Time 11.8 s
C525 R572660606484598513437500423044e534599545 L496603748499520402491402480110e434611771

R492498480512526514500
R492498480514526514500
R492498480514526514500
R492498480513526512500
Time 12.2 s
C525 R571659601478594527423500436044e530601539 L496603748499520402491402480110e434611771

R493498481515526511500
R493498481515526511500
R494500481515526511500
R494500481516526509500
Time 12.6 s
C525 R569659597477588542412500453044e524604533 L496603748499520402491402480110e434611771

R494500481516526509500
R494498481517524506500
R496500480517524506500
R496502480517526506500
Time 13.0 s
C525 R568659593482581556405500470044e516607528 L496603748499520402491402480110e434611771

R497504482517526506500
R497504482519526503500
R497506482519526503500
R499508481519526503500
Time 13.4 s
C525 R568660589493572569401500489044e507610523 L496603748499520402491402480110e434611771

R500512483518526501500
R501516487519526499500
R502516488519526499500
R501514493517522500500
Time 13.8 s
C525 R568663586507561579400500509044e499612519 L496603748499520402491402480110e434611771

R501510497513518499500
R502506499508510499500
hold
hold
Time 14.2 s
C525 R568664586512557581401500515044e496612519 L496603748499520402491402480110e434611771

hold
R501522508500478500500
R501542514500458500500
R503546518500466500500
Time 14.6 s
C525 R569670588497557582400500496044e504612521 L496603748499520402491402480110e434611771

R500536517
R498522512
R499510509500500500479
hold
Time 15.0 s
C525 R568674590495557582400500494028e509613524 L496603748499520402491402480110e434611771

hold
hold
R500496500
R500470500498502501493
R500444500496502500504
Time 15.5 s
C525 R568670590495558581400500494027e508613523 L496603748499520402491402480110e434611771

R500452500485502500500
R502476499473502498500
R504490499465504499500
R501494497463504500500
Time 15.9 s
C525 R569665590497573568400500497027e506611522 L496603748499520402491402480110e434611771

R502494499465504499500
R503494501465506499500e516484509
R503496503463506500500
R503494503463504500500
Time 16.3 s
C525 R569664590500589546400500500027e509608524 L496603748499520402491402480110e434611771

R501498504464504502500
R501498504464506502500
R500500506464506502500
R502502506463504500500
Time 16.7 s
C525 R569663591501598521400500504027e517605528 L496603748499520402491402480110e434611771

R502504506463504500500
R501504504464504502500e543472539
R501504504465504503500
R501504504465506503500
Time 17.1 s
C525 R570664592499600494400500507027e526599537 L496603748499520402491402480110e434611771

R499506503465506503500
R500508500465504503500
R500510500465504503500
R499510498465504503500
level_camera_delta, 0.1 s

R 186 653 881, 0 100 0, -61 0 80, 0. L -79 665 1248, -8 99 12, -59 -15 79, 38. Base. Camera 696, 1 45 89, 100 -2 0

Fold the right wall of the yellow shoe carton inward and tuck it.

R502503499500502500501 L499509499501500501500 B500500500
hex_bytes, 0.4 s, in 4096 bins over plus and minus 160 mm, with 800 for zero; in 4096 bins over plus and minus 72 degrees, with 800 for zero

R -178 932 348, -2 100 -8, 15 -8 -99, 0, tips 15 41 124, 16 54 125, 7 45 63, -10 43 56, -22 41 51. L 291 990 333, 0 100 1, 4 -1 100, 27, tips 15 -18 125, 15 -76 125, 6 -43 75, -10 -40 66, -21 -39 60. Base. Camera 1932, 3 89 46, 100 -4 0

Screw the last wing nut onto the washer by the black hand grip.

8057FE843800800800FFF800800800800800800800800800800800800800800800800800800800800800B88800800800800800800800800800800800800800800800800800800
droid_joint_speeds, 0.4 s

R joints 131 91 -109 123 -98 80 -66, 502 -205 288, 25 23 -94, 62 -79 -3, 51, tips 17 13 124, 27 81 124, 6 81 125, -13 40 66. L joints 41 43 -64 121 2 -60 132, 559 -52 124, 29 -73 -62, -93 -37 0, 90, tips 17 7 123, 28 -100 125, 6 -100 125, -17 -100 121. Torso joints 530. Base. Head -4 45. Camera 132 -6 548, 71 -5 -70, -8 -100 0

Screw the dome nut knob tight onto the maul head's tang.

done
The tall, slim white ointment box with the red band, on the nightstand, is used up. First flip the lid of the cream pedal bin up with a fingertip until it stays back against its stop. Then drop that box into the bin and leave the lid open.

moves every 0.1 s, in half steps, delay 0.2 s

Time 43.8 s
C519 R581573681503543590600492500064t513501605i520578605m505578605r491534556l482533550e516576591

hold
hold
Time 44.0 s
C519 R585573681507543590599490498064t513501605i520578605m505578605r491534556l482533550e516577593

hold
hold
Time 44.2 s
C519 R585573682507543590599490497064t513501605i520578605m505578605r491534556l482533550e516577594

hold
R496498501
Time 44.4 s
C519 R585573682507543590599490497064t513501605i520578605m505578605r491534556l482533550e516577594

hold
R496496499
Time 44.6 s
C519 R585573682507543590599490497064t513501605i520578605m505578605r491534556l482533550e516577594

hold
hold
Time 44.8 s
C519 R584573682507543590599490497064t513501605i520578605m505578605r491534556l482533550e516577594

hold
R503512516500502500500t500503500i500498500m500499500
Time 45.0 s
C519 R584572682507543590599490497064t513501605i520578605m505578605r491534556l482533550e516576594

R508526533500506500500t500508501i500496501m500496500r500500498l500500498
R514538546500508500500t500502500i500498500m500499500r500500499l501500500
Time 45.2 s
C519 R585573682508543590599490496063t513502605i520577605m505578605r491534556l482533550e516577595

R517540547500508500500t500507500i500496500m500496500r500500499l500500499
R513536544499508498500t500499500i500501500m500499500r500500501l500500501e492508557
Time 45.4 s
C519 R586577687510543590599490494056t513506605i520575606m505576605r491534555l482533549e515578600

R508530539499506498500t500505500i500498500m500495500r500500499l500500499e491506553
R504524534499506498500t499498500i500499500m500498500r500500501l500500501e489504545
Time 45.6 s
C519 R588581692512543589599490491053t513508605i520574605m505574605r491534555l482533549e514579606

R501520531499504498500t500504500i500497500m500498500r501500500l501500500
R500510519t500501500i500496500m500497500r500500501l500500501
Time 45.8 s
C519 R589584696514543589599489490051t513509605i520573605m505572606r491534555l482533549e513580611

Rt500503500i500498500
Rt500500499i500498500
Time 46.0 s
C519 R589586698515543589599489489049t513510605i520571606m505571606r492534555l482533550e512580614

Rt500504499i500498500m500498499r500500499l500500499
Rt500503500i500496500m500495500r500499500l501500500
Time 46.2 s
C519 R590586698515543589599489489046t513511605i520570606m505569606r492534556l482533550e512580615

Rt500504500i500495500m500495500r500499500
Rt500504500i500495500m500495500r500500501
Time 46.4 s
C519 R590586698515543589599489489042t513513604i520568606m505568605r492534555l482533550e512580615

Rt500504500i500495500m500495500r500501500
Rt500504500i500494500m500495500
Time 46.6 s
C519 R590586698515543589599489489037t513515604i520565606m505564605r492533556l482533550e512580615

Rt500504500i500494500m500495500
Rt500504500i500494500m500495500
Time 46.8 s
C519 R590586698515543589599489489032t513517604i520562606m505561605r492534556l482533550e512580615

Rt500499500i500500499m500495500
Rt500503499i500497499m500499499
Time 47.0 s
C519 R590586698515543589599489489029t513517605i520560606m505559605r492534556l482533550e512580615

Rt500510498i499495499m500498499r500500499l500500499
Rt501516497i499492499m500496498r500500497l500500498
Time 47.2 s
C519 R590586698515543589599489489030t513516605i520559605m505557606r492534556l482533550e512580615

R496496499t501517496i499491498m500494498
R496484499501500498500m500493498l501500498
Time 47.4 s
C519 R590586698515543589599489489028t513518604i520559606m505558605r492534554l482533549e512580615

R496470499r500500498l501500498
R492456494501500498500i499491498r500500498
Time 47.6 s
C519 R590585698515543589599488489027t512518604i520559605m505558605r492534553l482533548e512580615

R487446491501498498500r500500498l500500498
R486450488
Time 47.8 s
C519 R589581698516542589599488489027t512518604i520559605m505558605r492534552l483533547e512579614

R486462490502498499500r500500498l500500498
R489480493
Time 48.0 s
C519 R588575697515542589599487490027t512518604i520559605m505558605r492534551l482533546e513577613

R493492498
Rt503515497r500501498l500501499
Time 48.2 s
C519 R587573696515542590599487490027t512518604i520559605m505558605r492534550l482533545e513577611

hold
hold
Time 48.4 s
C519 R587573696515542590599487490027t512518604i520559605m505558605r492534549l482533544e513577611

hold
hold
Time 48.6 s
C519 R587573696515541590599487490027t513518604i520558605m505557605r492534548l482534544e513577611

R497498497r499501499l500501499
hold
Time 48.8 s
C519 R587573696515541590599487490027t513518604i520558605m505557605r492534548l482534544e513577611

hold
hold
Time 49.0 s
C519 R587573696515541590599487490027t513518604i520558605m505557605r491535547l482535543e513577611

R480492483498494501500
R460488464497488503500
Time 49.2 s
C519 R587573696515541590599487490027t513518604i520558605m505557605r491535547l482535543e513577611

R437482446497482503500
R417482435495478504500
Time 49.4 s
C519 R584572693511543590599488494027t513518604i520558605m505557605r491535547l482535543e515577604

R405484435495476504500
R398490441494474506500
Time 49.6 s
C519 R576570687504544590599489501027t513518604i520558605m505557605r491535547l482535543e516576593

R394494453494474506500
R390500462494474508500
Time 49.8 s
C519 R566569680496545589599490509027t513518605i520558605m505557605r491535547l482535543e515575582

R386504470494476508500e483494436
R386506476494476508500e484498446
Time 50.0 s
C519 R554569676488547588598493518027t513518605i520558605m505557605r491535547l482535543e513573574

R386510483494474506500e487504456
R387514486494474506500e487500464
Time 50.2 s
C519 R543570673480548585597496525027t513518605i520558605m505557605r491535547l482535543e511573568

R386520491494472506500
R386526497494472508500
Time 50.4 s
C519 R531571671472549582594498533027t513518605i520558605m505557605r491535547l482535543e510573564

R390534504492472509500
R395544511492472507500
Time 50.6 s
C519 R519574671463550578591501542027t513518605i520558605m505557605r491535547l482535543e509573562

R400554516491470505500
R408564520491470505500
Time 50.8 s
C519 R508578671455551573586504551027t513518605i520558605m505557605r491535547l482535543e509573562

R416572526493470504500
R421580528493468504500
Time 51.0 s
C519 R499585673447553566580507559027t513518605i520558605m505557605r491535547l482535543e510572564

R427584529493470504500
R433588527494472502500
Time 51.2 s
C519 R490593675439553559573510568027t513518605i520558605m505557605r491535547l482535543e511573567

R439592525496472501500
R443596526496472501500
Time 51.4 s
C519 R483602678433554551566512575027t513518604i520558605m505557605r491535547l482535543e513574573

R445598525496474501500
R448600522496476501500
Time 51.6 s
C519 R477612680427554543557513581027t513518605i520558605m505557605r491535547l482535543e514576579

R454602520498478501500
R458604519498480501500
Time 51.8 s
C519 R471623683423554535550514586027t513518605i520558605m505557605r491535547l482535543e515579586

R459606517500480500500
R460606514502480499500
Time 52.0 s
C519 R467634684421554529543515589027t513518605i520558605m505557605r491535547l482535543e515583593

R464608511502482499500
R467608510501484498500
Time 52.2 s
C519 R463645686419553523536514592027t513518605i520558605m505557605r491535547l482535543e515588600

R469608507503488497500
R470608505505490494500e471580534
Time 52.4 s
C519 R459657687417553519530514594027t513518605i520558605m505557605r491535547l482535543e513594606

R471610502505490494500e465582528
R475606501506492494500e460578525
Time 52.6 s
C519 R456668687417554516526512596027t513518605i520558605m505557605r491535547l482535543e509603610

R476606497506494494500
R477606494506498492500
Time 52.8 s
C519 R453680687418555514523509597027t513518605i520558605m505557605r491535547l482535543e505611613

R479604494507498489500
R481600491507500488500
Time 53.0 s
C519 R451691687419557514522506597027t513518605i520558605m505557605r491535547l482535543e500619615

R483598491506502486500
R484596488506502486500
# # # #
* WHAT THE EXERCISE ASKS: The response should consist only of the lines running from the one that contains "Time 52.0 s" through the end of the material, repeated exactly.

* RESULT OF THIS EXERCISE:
Time 52.0 s
C519 R467634684421554529543515589027t513518605i520558605m505557605r491535547l482535543e515583593

R464608511502482499500
R467608510501484498500
Time 52.2 s
C519 R463645686419553523536514592027t513518605i520558605m505557605r491535547l482535543e515588600

R469608507503488497500
R470608505505490494500e471580534
Time 52.4 s
C519 R459657687417553519530514594027t513518605i520558605m505557605r491535547l482535543e513594606

R471610502505490494500e465582528
R475606501506492494500e460578525
Time 52.6 s
C519 R456668687417554516526512596027t513518605i520558605m505557605r491535547l482535543e509603610

R476606497506494494500
R477606494506498492500
Time 52.8 s
C519 R453680687418555514523509597027t513518605i520558605m505557605r491535547l482535543e505611613

R479604494507498489500
R481600491507500488500
Time 53.0 s
C519 R451691687419557514522506597027t513518605i520558605m505557605r491535547l482535543e500619615

R483598491506502486500
R484596488506502486500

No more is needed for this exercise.